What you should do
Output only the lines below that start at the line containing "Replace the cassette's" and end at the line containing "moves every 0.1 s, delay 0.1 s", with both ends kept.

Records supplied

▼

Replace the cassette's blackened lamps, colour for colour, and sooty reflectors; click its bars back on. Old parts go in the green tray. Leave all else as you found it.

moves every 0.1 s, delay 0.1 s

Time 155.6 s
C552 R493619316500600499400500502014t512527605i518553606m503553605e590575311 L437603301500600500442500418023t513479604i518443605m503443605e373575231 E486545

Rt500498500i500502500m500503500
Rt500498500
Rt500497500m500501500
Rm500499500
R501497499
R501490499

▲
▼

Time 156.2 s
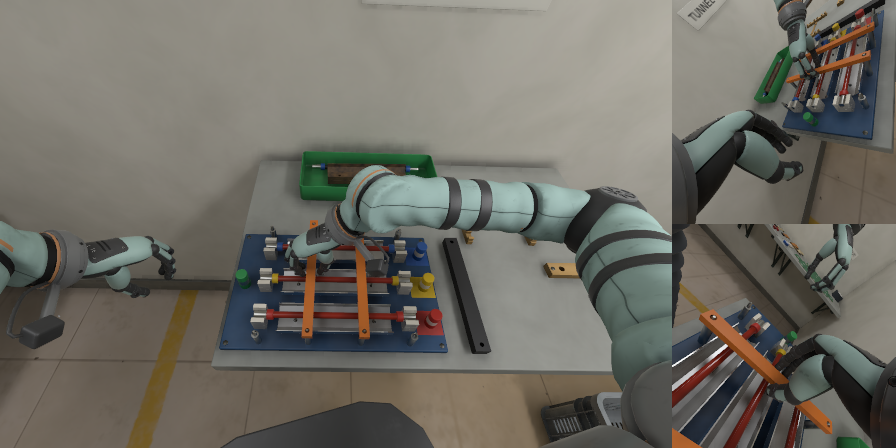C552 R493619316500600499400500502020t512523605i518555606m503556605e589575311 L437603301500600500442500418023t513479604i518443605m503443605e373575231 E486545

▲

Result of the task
Replace the cassette's blackened lamps, colour for colour, and sooty reflectors; click its bars back on. Old parts go in the green tray. Leave all else as you found it.

moves every 0.1 s, delay 0.1 s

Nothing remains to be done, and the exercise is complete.